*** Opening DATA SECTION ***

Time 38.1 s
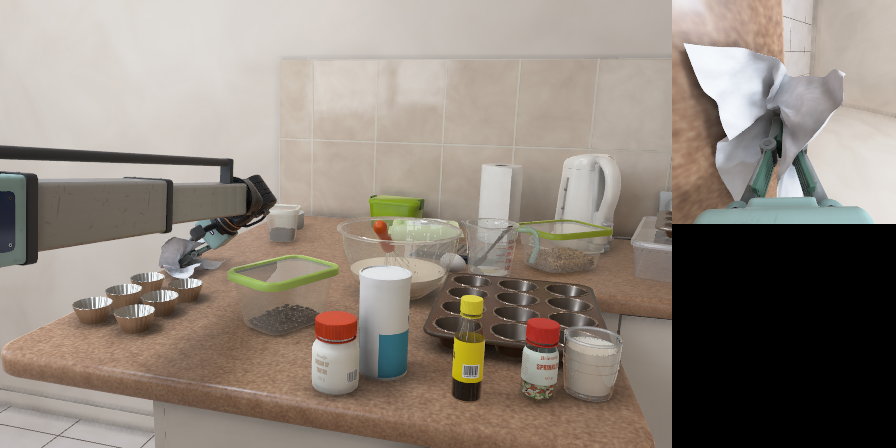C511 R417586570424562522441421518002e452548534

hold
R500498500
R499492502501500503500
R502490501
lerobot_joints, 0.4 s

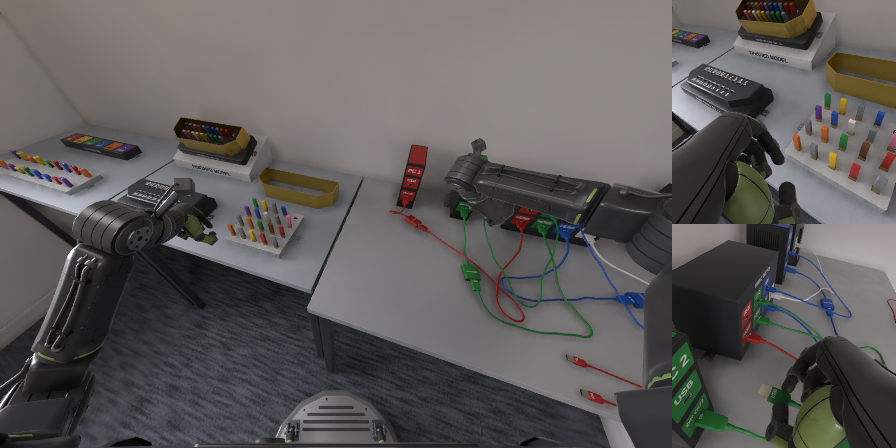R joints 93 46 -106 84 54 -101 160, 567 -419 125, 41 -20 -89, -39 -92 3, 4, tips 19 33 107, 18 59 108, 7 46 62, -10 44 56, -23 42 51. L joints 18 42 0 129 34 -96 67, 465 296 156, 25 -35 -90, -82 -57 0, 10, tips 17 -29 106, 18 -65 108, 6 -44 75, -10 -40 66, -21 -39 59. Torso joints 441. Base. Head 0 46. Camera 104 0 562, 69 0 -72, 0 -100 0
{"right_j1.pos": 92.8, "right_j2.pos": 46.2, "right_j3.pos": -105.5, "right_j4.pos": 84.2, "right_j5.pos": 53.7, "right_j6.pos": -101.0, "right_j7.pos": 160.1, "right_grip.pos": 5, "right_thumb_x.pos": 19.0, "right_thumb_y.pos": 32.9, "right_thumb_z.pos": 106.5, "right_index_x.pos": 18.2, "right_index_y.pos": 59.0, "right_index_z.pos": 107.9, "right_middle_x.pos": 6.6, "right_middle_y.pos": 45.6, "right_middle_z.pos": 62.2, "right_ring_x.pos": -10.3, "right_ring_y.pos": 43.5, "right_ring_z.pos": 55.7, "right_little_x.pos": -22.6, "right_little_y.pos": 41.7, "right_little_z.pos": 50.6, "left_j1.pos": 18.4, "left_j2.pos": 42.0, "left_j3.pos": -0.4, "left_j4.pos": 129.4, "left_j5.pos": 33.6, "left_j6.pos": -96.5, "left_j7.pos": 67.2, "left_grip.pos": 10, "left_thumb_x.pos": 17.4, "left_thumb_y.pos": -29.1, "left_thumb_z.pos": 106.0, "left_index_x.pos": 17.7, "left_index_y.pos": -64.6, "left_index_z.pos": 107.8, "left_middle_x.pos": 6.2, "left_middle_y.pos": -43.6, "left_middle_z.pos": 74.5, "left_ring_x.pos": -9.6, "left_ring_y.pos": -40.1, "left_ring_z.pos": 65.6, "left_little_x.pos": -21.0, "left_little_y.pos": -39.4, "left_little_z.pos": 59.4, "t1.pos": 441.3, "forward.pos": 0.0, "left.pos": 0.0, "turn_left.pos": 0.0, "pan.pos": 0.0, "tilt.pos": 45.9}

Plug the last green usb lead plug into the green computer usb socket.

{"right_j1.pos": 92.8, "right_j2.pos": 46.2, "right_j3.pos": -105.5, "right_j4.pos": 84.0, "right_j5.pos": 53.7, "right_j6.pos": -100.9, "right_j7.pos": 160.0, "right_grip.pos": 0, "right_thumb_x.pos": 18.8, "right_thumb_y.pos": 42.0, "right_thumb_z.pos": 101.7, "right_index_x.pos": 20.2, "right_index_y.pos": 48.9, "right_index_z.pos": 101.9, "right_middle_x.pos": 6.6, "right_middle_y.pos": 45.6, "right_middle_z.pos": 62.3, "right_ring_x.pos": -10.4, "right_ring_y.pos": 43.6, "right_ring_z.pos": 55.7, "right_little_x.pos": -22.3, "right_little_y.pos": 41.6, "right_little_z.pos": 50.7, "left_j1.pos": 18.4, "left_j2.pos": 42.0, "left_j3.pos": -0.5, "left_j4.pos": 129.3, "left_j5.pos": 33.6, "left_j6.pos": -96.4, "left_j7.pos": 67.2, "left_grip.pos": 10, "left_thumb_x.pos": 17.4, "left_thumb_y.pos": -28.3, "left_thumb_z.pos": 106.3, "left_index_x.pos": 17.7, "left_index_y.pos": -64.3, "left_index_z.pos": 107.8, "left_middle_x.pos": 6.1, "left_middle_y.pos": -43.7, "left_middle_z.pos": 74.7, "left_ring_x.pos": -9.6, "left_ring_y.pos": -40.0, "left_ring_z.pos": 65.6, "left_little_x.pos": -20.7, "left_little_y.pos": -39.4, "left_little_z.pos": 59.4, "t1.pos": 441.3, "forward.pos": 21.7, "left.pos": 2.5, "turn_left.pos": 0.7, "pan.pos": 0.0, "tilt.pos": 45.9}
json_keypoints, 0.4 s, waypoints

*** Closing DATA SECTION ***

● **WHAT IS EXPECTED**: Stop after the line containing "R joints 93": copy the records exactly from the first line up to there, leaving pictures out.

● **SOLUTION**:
Time 38.1 s
C511 R417586570424562522441421518002e452548534

hold
R500498500
R499492502501500503500
R502490501
lerobot_joints, 0.4 s

R joints 93 46 -106 84 54 -101 160, 567 -419 125, 41 -20 -89, -39 -92 3, 4, tips 19 33 107, 18 59 108, 7 46 62, -10 44 56, -23 42 51. L joints 18 42 0 129 34 -96 67, 465 296 156, 25 -35 -90, -82 -57 0, 10, tips 17 -29 106, 18 -65 108, 6 -44 75, -10 -40 66, -21 -39 59. Torso joints 441. Base. Head 0 46. Camera 104 0 562, 69 0 -72, 0 -100 0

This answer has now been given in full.